Megaloolithidae Temporal range: 171.6–48.6 Ma PreꞒ Ꞓ O S D C P T J K Pg N

Egg fossil classification
- Basic shell type: †Dinosauroid-spherulitic
- Oofamily: †Megaloolithidae Zhao, 1979
- Oogenera: Megaloolithus; Pseudomegaloolithus;

= Megaloolithidae =

Megaloolithidae is an oofamily of fossil egg of the Dinosauroid-spherulitic morphotype. They probably are the eggs of sauropods.

==Paleopathology==

===Multilayered shell===
Megaloolithid eggs with multiple layers of eggshell have been preserved in the fossil record.
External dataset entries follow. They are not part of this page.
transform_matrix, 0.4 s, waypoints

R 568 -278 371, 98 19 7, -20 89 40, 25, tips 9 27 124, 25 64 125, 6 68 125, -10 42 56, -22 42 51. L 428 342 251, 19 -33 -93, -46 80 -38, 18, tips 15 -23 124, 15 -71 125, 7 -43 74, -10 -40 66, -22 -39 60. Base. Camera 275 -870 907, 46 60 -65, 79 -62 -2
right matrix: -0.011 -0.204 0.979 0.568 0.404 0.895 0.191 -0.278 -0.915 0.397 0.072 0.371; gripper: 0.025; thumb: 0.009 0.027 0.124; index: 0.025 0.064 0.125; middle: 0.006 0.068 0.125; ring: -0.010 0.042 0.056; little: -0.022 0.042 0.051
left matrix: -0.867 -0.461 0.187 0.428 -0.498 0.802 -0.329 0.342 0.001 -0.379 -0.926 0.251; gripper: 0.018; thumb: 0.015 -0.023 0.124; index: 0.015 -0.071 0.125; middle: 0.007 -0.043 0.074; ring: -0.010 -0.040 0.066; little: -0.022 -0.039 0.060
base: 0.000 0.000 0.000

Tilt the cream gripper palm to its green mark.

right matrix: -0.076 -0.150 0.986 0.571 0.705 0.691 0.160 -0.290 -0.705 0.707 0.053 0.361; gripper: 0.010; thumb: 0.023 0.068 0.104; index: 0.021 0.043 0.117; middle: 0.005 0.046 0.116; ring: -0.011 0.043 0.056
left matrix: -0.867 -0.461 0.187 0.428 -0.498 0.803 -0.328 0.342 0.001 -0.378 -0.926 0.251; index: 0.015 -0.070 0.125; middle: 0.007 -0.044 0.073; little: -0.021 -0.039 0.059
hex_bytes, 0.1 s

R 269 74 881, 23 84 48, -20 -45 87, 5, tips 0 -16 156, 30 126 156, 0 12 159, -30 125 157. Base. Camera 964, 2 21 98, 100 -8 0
Multilayered fossil eggs resemble those of modern forms in sometimes having incomplete extra layers and pore canals that don't properly align. The misalignment of the pore canals can prevent oxygen from getting to the embryo and cause it to suffocate. The term ovum in ovo has been used for multilayered dinosaur eggs although this is inaccurate use of the term. The greater abundance may indicate that these eggs were more prone to such pathologies, but are most likely due to a larger sample size of them. Megaloolithid eggs with a discretispherulitic morphotype account for the majority of dinosaur eggs preserved with this deformity.